THE MALATE SYNTHASE OF PARACOCCIDIOIDES BRASILIENSIS IS A LINKED SURFACE PROTEIN THAT BEHAVES AS AN ANCHORLESS ADHESIN.

Benedito Rodrigues da Silva Neto (UFG); Julhiany de Fátima da Silva (UNESP); Renata Silva do Prado (UFG); Maria José Soares Mendes-giannini (UNESP); Henrique Leonel Lenzi (FIOCRUZ); Maristela Pereira (UFG); Célia Maria de Almeida Soares (UFG)

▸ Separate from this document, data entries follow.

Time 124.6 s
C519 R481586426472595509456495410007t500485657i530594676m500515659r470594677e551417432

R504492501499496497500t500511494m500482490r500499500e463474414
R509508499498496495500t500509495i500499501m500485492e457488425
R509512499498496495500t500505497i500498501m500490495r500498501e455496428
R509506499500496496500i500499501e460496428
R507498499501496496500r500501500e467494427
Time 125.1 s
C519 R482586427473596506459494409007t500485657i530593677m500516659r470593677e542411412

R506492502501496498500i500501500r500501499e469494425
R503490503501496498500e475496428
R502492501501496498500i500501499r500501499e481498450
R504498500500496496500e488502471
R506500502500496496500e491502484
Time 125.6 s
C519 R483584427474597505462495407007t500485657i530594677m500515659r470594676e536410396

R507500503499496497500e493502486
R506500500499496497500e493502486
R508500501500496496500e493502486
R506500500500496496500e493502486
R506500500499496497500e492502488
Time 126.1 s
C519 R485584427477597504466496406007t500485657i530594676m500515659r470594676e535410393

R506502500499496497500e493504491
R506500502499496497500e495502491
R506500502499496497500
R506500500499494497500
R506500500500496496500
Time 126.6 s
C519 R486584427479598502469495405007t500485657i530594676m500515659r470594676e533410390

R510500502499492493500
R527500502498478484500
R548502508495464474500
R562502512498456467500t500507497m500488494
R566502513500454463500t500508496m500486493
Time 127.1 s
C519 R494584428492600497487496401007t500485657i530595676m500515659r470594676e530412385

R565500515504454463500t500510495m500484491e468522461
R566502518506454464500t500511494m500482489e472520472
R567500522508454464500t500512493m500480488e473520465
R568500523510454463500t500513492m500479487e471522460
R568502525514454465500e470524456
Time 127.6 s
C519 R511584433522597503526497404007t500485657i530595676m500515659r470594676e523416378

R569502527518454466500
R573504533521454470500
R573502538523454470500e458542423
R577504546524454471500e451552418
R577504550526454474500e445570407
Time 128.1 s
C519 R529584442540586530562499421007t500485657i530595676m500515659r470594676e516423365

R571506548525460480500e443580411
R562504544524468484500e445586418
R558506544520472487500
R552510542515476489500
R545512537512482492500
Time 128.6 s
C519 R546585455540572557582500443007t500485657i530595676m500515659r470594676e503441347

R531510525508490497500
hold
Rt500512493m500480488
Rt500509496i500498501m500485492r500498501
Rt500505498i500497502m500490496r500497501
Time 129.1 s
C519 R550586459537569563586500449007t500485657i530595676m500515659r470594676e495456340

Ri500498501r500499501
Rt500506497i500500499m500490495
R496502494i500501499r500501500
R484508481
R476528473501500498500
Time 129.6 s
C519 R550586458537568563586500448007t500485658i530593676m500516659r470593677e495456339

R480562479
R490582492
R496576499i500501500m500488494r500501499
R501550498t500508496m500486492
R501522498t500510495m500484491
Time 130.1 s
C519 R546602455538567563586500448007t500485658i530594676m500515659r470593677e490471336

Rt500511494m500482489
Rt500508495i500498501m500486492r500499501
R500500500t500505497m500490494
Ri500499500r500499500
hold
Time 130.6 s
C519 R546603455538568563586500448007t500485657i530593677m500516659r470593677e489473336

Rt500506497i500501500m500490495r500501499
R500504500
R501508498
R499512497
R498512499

Paracoccidioidomycosis (PCM), the most important systemic mycosis in Latin America, is a chronic granulomatous disease that affects about 10 million people. Paracoccidioides brasiliensis, a thermally dimorphic fungus pathogen, is the pulmonary infective agent. The pathogenic fungus P. brasiliensis is the agent of PCM. This is a pulmonary mycosis acquired by inhalation of fungal airborne propagules that can disseminate to several organs and tissues leading to a severe form of the disease. Adhesion and invasion to host cells are essential steps involved in the internalization and dissemination of pathogens. Inside the host, P. brasiliensis may use the glyoxylate cycle for intracellular survival. Here, we provide evidence that the malate synthase of P. brasiliensis (PbMLS) is located on the fungal cell surface, and is secreted. PbMLS was overexpressed in Escherichia coli, and polyclonal antibody was obtained against this protein. By using Confocal Laser Scanning Microscopy, PbMLS was detected in the cytoplasm and in the cell wall of the mother, but mainly of budding cells of the P. brasiliensis yeast phase. By flow cytometry PbMLSr and its respective polyclonal antibody produced against this protein inhibited the interaction of P. brasiliensis with in vitro cultured epithelial cells A549. The results showed the presence of PbMLS in the culture filtrate of yeast cells (parasitic phase), its surface location in P. brasiliensis and its binding to ECM in Far-Western blot and ELISA assays and to A549 cells membranes. The reduction in the adherence of P. brasiliensis to A549 cells by anti-PbMLSr suggests that PbMLS could contribute to active fungal interaction and disease progression in humans through its ability to act as a probable adhesin. In addition, the absence of conventional secretion or cell wall anchoring motifs defines PbMLS as a probable anchorless adhesin that could contribute to virulence by promoting P. brasiliensis infection and dissemination. Here it is demonstrated that PbMLS is the first fungal MLS localized on the cell surface which interferes with the infection process.These observations indicated that cell wall-associated PbMLS could be mediating the binding of fungal cells to the host, thus contributing to the adhesion of fungus to host tissues and to the dissemination of infection, behaving as an anchorless adhesin.